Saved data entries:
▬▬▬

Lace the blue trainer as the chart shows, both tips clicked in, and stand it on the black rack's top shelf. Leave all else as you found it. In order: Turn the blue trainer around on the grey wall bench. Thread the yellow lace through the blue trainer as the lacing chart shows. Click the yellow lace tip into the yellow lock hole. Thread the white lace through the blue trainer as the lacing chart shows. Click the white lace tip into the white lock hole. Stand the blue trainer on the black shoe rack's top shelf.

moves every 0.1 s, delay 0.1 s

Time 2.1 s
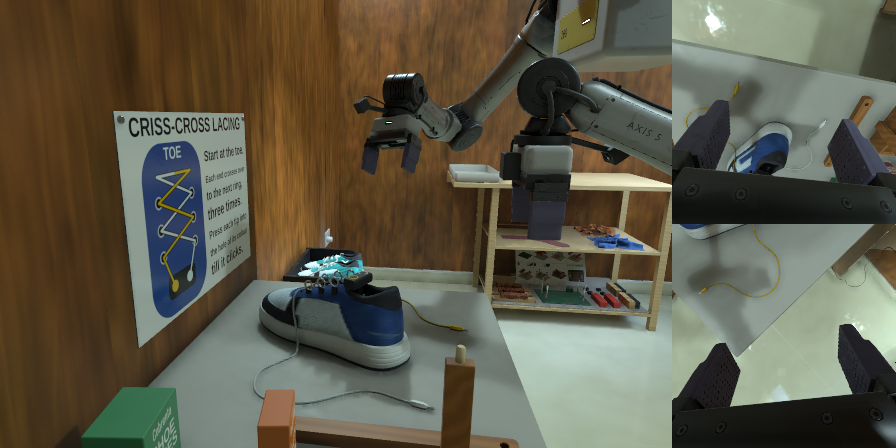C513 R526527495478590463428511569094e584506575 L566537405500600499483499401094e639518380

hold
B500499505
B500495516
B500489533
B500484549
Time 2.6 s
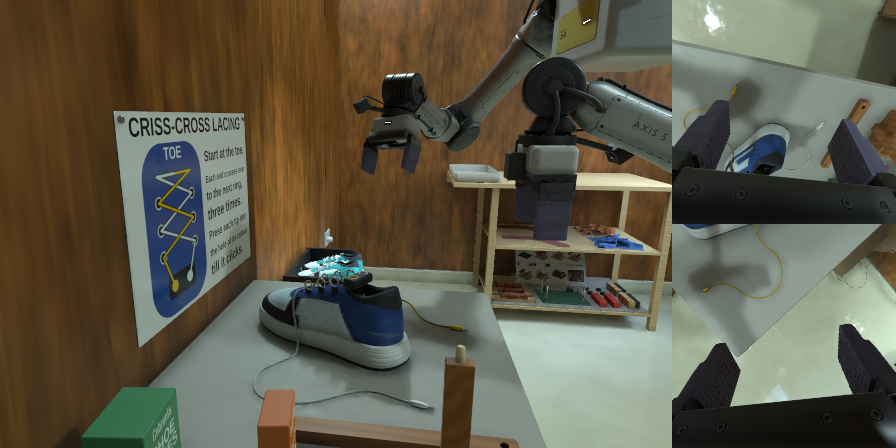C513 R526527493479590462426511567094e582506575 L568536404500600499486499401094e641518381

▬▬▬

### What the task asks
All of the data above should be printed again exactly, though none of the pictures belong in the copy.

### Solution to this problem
Lace the blue trainer as the chart shows, both tips clicked in, and stand it on the black rack's top shelf. Leave all else as you found it. In order: Turn the blue trainer around on the grey wall bench. Thread the yellow lace through the blue trainer as the lacing chart shows. Click the yellow lace tip into the yellow lock hole. Thread the white lace through the blue trainer as the lacing chart shows. Click the white lace tip into the white lock hole. Stand the blue trainer on the black shoe rack's top shelf.

moves every 0.1 s, delay 0.1 s

Time 2.1 s
C513 R526527495478590463428511569094e584506575 L566537405500600499483499401094e639518380

hold
B500499505
B500495516
B500489533
B500484549
Time 2.6 s
C513 R526527493479590462426511567094e582506575 L568536404500600499486499401094e641518381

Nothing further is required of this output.